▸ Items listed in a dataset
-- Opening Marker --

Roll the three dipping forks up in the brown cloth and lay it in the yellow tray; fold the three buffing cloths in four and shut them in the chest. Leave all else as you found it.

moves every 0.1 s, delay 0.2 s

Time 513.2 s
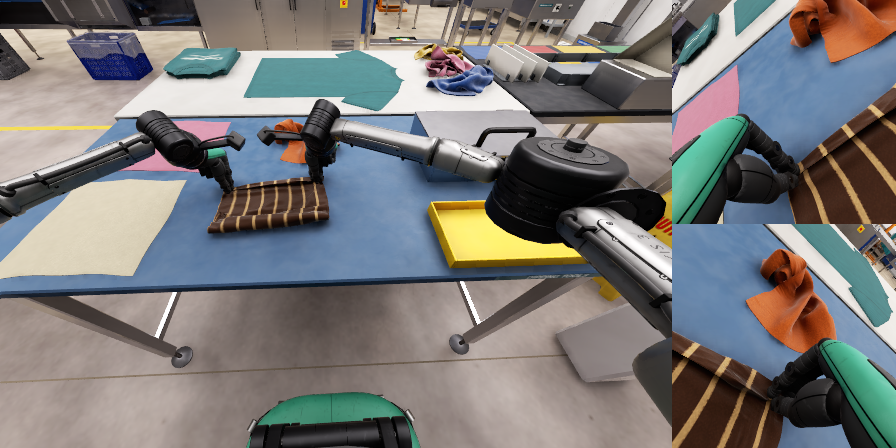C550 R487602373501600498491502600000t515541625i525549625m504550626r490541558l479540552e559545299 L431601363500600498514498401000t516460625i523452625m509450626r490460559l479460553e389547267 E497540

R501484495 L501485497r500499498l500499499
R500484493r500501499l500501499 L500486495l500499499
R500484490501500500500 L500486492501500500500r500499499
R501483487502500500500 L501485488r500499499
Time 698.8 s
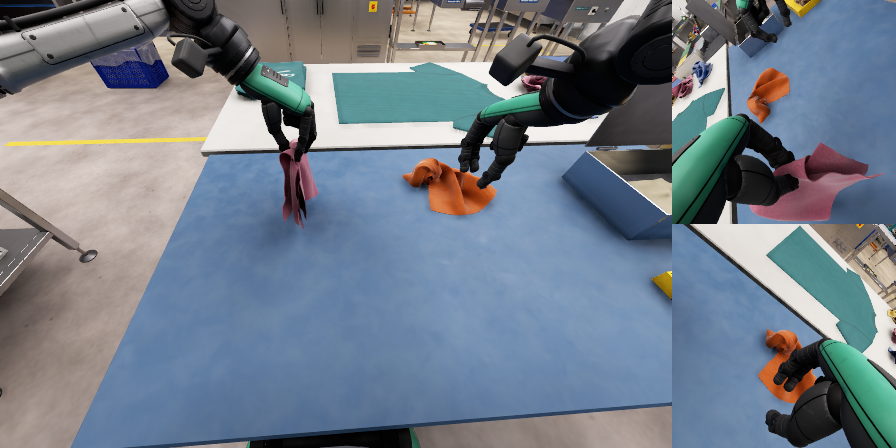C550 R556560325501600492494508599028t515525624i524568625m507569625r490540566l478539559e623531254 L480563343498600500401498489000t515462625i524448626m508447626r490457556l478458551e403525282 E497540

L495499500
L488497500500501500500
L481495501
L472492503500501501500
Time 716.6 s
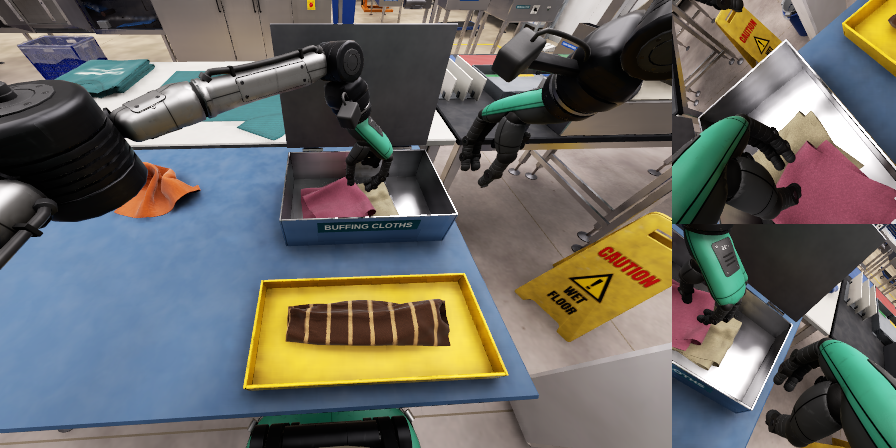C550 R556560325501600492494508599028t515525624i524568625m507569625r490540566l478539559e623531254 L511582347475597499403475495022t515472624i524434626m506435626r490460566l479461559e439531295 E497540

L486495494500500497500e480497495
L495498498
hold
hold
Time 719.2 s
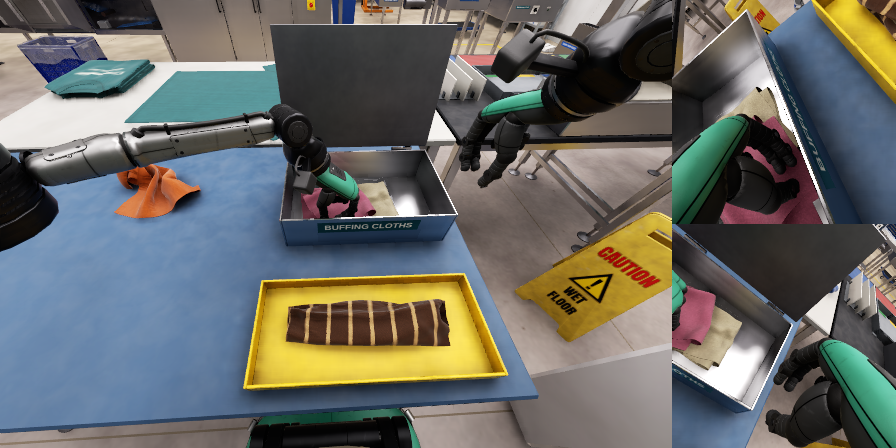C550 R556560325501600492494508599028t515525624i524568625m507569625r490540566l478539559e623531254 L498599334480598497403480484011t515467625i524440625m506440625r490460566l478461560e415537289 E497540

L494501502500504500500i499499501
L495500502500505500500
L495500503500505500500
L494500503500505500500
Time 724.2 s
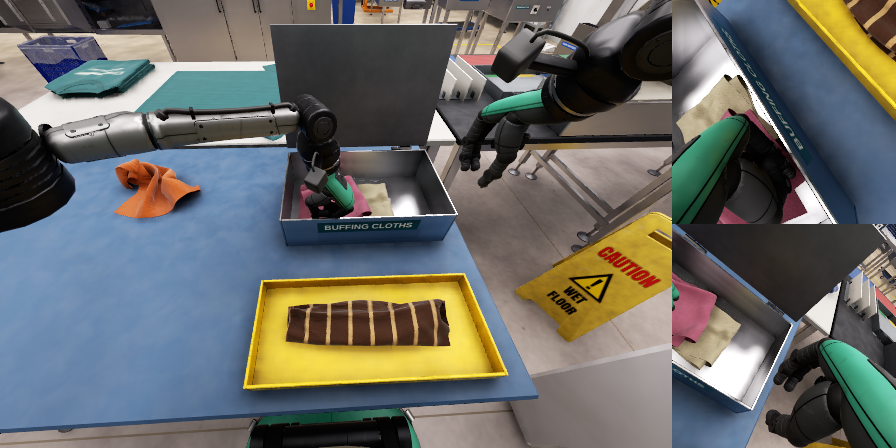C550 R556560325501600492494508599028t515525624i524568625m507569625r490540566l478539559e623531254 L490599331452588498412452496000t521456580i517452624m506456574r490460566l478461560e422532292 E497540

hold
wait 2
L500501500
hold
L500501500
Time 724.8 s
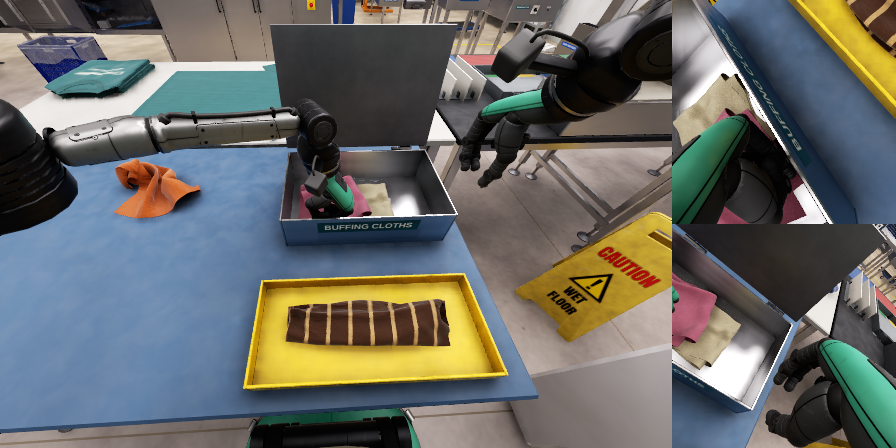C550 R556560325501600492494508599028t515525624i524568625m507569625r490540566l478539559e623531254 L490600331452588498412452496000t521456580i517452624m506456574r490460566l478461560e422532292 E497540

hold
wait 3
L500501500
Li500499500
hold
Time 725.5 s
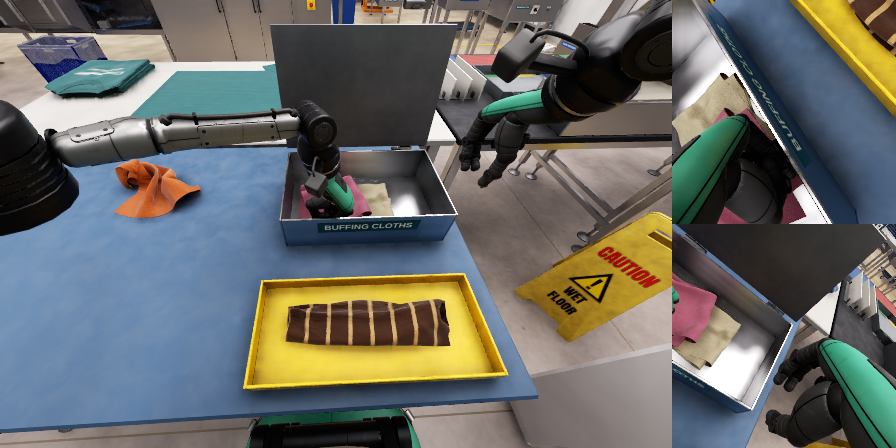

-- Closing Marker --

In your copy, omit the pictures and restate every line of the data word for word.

Roll the three dipping forks up in the brown cloth and lay it in the yellow tray; fold the three buffing cloths in four and shut them in the chest. Leave all else as you found it.

moves every 0.1 s, delay 0.2 s

Time 513.2 s
C550 R487602373501600498491502600000t515541625i525549625m504550626r490541558l479540552e559545299 L431601363500600498514498401000t516460625i523452625m509450626r490460559l479460553e389547267 E497540

R501484495 L501485497r500499498l500499499
R500484493r500501499l500501499 L500486495l500499499
R500484490501500500500 L500486492501500500500r500499499
R501483487502500500500 L501485488r500499499
Time 698.8 s
C550 R556560325501600492494508599028t515525624i524568625m507569625r490540566l478539559e623531254 L480563343498600500401498489000t515462625i524448626m508447626r490457556l478458551e403525282 E497540

L495499500
L488497500500501500500
L481495501
L472492503500501501500
Time 716.6 s
C550 R556560325501600492494508599028t515525624i524568625m507569625r490540566l478539559e623531254 L511582347475597499403475495022t515472624i524434626m506435626r490460566l479461559e439531295 E497540

L486495494500500497500e480497495
L495498498
hold
hold
Time 719.2 s
C550 R556560325501600492494508599028t515525624i524568625m507569625r490540566l478539559e623531254 L498599334480598497403480484011t515467625i524440625m506440625r490460566l478461560e415537289 E497540

L494501502500504500500i499499501
L495500502500505500500
L495500503500505500500
L494500503500505500500
Time 724.2 s
C550 R556560325501600492494508599028t515525624i524568625m507569625r490540566l478539559e623531254 L490599331452588498412452496000t521456580i517452624m506456574r490460566l478461560e422532292 E497540

hold
wait 2
L500501500
hold
L500501500
Time 724.8 s
C550 R556560325501600492494508599028t515525624i524568625m507569625r490540566l478539559e623531254 L490600331452588498412452496000t521456580i517452624m506456574r490460566l478461560e422532292 E497540

hold
wait 3
L500501500
Li500499500
hold
Time 725.5 s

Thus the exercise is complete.